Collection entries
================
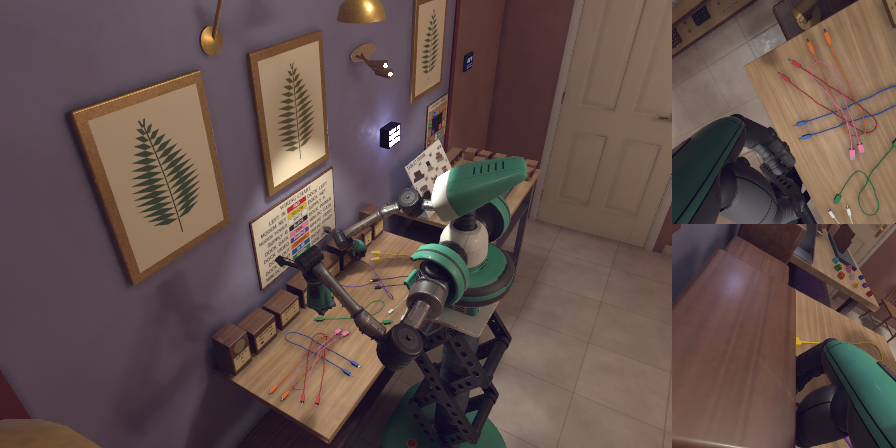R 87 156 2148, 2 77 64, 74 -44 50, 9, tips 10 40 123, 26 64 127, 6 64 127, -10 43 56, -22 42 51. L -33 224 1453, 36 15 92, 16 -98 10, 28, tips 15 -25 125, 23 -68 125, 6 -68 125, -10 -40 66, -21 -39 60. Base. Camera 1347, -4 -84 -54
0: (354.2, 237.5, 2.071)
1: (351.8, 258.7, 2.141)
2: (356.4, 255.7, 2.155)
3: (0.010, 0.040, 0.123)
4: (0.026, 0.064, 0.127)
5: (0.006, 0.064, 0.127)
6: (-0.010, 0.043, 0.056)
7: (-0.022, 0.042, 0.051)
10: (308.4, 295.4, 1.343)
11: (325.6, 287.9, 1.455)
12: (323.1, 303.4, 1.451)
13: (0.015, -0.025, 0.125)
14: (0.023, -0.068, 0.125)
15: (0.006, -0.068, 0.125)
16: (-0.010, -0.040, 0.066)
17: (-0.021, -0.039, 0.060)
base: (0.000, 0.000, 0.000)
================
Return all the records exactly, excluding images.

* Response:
R 87 156 2148, 2 77 64, 74 -44 50, 9, tips 10 40 123, 26 64 127, 6 64 127, -10 43 56, -22 42 51. L -33 224 1453, 36 15 92, 16 -98 10, 28, tips 15 -25 125, 23 -68 125, 6 -68 125, -10 -40 66, -21 -39 60. Base. Camera 1347, -4 -84 -54
0: (354.2, 237.5, 2.071)
1: (351.8, 258.7, 2.141)
2: (356.4, 255.7, 2.155)
3: (0.010, 0.040, 0.123)
4: (0.026, 0.064, 0.127)
5: (0.006, 0.064, 0.127)
6: (-0.010, 0.043, 0.056)
7: (-0.022, 0.042, 0.051)
10: (308.4, 295.4, 1.343)
11: (325.6, 287.9, 1.455)
12: (323.1, 303.4, 1.451)
13: (0.015, -0.025, 0.125)
14: (0.023, -0.068, 0.125)
15: (0.006, -0.068, 0.125)
16: (-0.010, -0.040, 0.066)
17: (-0.021, -0.039, 0.060)
base: (0.000, 0.000, 0.000)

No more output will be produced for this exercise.